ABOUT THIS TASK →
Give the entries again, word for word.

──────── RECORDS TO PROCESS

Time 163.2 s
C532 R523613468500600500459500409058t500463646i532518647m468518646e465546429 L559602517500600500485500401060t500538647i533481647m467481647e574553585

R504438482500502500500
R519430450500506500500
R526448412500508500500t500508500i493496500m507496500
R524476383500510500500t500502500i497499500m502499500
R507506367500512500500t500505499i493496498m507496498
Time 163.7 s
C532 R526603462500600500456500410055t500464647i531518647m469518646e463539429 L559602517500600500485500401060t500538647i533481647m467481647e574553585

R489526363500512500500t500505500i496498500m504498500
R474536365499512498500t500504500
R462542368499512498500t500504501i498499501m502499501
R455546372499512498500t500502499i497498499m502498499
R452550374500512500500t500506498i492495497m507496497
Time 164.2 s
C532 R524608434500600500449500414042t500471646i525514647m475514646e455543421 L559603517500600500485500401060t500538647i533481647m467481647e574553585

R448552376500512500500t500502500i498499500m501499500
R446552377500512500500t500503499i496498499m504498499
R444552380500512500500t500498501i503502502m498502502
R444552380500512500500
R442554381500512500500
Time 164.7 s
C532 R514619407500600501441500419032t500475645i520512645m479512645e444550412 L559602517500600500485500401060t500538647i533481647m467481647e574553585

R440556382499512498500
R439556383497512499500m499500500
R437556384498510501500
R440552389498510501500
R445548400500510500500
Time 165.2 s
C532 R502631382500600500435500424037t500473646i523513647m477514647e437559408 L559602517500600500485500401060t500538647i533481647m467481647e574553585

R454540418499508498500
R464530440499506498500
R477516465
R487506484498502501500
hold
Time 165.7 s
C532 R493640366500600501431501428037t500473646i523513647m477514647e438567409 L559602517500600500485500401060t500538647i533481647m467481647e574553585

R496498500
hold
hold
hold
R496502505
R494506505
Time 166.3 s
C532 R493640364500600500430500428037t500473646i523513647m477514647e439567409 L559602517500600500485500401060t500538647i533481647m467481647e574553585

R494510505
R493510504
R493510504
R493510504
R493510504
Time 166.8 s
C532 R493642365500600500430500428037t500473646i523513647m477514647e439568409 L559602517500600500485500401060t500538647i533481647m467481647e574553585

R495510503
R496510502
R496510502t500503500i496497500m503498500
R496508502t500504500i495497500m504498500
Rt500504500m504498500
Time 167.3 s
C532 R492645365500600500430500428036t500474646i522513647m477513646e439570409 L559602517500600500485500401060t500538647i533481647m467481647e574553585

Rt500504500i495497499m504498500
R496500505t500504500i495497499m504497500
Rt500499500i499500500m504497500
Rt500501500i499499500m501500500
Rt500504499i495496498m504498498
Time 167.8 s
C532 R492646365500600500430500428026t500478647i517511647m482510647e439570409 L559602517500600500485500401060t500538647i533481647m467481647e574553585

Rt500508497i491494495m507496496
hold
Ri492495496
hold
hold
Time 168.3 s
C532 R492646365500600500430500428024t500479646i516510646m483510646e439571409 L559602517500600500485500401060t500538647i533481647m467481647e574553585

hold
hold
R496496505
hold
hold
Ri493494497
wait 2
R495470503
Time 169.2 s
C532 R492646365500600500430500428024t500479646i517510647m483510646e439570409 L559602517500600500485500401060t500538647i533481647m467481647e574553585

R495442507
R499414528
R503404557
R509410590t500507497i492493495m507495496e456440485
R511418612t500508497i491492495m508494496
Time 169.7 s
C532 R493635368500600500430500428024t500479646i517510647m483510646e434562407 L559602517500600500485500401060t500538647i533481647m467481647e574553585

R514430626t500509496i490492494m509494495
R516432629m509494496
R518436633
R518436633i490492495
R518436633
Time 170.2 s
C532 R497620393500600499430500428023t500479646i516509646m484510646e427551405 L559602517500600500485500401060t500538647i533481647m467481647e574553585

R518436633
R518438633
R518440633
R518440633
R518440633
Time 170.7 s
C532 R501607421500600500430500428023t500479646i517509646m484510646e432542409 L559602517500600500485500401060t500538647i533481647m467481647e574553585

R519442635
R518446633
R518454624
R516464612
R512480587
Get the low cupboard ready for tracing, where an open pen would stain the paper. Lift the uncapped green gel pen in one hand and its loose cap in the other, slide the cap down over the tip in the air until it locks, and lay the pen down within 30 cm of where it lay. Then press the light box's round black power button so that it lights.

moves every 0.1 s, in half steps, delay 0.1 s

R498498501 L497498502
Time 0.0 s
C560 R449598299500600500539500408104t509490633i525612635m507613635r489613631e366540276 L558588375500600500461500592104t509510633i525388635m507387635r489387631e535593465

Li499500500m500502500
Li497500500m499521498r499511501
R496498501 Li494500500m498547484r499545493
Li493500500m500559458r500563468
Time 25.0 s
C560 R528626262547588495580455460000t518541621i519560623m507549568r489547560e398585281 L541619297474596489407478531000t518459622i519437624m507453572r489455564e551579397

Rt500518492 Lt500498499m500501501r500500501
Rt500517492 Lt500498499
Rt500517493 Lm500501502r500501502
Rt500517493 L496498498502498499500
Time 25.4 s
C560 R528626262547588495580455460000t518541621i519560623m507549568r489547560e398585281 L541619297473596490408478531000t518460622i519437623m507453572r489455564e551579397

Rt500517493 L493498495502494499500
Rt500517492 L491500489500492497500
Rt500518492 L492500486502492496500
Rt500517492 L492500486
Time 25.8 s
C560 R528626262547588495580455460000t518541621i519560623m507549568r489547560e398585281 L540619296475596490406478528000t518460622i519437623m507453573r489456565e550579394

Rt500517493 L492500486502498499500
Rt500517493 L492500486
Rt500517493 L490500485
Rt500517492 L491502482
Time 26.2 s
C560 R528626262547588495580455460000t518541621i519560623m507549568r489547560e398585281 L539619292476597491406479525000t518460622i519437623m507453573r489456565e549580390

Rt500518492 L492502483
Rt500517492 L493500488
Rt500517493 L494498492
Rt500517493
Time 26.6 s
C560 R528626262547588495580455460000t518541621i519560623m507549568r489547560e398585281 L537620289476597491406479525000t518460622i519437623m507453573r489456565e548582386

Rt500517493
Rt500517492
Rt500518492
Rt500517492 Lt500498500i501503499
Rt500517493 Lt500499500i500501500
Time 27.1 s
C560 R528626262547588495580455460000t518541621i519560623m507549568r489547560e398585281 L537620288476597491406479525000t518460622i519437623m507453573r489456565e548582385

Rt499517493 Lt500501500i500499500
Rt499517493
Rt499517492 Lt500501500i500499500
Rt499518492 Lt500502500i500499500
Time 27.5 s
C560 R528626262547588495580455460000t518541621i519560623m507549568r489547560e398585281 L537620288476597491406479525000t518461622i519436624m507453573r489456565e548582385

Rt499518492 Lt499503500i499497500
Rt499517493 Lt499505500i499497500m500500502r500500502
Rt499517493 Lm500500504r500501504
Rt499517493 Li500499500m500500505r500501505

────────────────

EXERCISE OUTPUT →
Time 163.2 s
C532 R523613468500600500459500409058t500463646i532518647m468518646e465546429 L559602517500600500485500401060t500538647i533481647m467481647e574553585

R504438482500502500500
R519430450500506500500
R526448412500508500500t500508500i493496500m507496500
R524476383500510500500t500502500i497499500m502499500
R507506367500512500500t500505499i493496498m507496498
Time 163.7 s
C532 R526603462500600500456500410055t500464647i531518647m469518646e463539429 L559602517500600500485500401060t500538647i533481647m467481647e574553585

R489526363500512500500t500505500i496498500m504498500
R474536365499512498500t500504500
R462542368499512498500t500504501i498499501m502499501
R455546372499512498500t500502499i497498499m502498499
R452550374500512500500t500506498i492495497m507496497
Time 164.2 s
C532 R524608434500600500449500414042t500471646i525514647m475514646e455543421 L559603517500600500485500401060t500538647i533481647m467481647e574553585

R448552376500512500500t500502500i498499500m501499500
R446552377500512500500t500503499i496498499m504498499
R444552380500512500500t500498501i503502502m498502502
R444552380500512500500
R442554381500512500500
Time 164.7 s
C532 R514619407500600501441500419032t500475645i520512645m479512645e444550412 L559602517500600500485500401060t500538647i533481647m467481647e574553585

R440556382499512498500
R439556383497512499500m499500500
R437556384498510501500
R440552389498510501500
R445548400500510500500
Time 165.2 s
C532 R502631382500600500435500424037t500473646i523513647m477514647e437559408 L559602517500600500485500401060t500538647i533481647m467481647e574553585

R454540418499508498500
R464530440499506498500
R477516465
R487506484498502501500
hold
Time 165.7 s
C532 R493640366500600501431501428037t500473646i523513647m477514647e438567409 L559602517500600500485500401060t500538647i533481647m467481647e574553585

R496498500
hold
hold
hold
R496502505
R494506505
Time 166.3 s
C532 R493640364500600500430500428037t500473646i523513647m477514647e439567409 L559602517500600500485500401060t500538647i533481647m467481647e574553585

R494510505
R493510504
R493510504
R493510504
R493510504
Time 166.8 s
C532 R493642365500600500430500428037t500473646i523513647m477514647e439568409 L559602517500600500485500401060t500538647i533481647m467481647e574553585

R495510503
R496510502
R496510502t500503500i496497500m503498500
R496508502t500504500i495497500m504498500
Rt500504500m504498500
Time 167.3 s
C532 R492645365500600500430500428036t500474646i522513647m477513646e439570409 L559602517500600500485500401060t500538647i533481647m467481647e574553585

Rt500504500i495497499m504498500
R496500505t500504500i495497499m504497500
Rt500499500i499500500m504497500
Rt500501500i499499500m501500500
Rt500504499i495496498m504498498
Time 167.8 s
C532 R492646365500600500430500428026t500478647i517511647m482510647e439570409 L559602517500600500485500401060t500538647i533481647m467481647e574553585

Rt500508497i491494495m507496496
hold
Ri492495496
hold
hold
Time 168.3 s
C532 R492646365500600500430500428024t500479646i516510646m483510646e439571409 L559602517500600500485500401060t500538647i533481647m467481647e574553585

hold
hold
R496496505
hold
hold
Ri493494497
wait 2
R495470503
Time 169.2 s
C532 R492646365500600500430500428024t500479646i517510647m483510646e439570409 L559602517500600500485500401060t500538647i533481647m467481647e574553585

R495442507
R499414528
R503404557
R509410590t500507497i492493495m507495496e456440485
R511418612t500508497i491492495m508494496
Time 169.7 s
C532 R493635368500600500430500428024t500479646i517510647m483510646e434562407 L559602517500600500485500401060t500538647i533481647m467481647e574553585

R514430626t500509496i490492494m509494495
R516432629m509494496
R518436633
R518436633i490492495
R518436633
Time 170.2 s
C532 R497620393500600499430500428023t500479646i516509646m484510646e427551405 L559602517500600500485500401060t500538647i533481647m467481647e574553585

R518436633
R518438633
R518440633
R518440633
R518440633
Time 170.7 s
C532 R501607421500600500430500428023t500479646i517509646m484510646e432542409 L559602517500600500485500401060t500538647i533481647m467481647e574553585

R519442635
R518446633
R518454624
R516464612
R512480587
Get the low cupboard ready for tracing, where an open pen would stain the paper. Lift the uncapped green gel pen in one hand and its loose cap in the other, slide the cap down over the tip in the air until it locks, and lay the pen down within 30 cm of where it lay. Then press the light box's round black power button so that it lights.

moves every 0.1 s, in half steps, delay 0.1 s

R498498501 L497498502
Time 0.0 s
C560 R449598299500600500539500408104t509490633i525612635m507613635r489613631e366540276 L558588375500600500461500592104t509510633i525388635m507387635r489387631e535593465

Li499500500m500502500
Li497500500m499521498r499511501
R496498501 Li494500500m498547484r499545493
Li493500500m500559458r500563468
Time 25.0 s
C560 R528626262547588495580455460000t518541621i519560623m507549568r489547560e398585281 L541619297474596489407478531000t518459622i519437624m507453572r489455564e551579397

Rt500518492 Lt500498499m500501501r500500501
Rt500517492 Lt500498499
Rt500517493 Lm500501502r500501502
Rt500517493 L496498498502498499500
Time 25.4 s
C560 R528626262547588495580455460000t518541621i519560623m507549568r489547560e398585281 L541619297473596490408478531000t518460622i519437623m507453572r489455564e551579397

Rt500517493 L493498495502494499500
Rt500517492 L491500489500492497500
Rt500518492 L492500486502492496500
Rt500517492 L492500486
Time 25.8 s
C560 R528626262547588495580455460000t518541621i519560623m507549568r489547560e398585281 L540619296475596490406478528000t518460622i519437623m507453573r489456565e550579394

Rt500517493 L492500486502498499500
Rt500517493 L492500486
Rt500517493 L490500485
Rt500517492 L491502482
Time 26.2 s
C560 R528626262547588495580455460000t518541621i519560623m507549568r489547560e398585281 L539619292476597491406479525000t518460622i519437623m507453573r489456565e549580390

Rt500518492 L492502483
Rt500517492 L493500488
Rt500517493 L494498492
Rt500517493
Time 26.6 s
C560 R528626262547588495580455460000t518541621i519560623m507549568r489547560e398585281 L537620289476597491406479525000t518460622i519437623m507453573r489456565e548582386

Rt500517493
Rt500517492
Rt500518492
Rt500517492 Lt500498500i501503499
Rt500517493 Lt500499500i500501500
Time 27.1 s
C560 R528626262547588495580455460000t518541621i519560623m507549568r489547560e398585281 L537620288476597491406479525000t518460622i519437623m507453573r489456565e548582385

Rt499517493 Lt500501500i500499500
Rt499517493
Rt499517492 Lt500501500i500499500
Rt499518492 Lt500502500i500499500
Time 27.5 s
C560 R528626262547588495580455460000t518541621i519560623m507549568r489547560e398585281 L537620288476597491406479525000t518461622i519436624m507453573r489456565e548582385

Rt499518492 Lt499503500i499497500
Rt499517493 Lt499505500i499497500m500500502r500500502
Rt499517493 Lm500500504r500501504
Rt499517493 Li500499500m500500505r500501505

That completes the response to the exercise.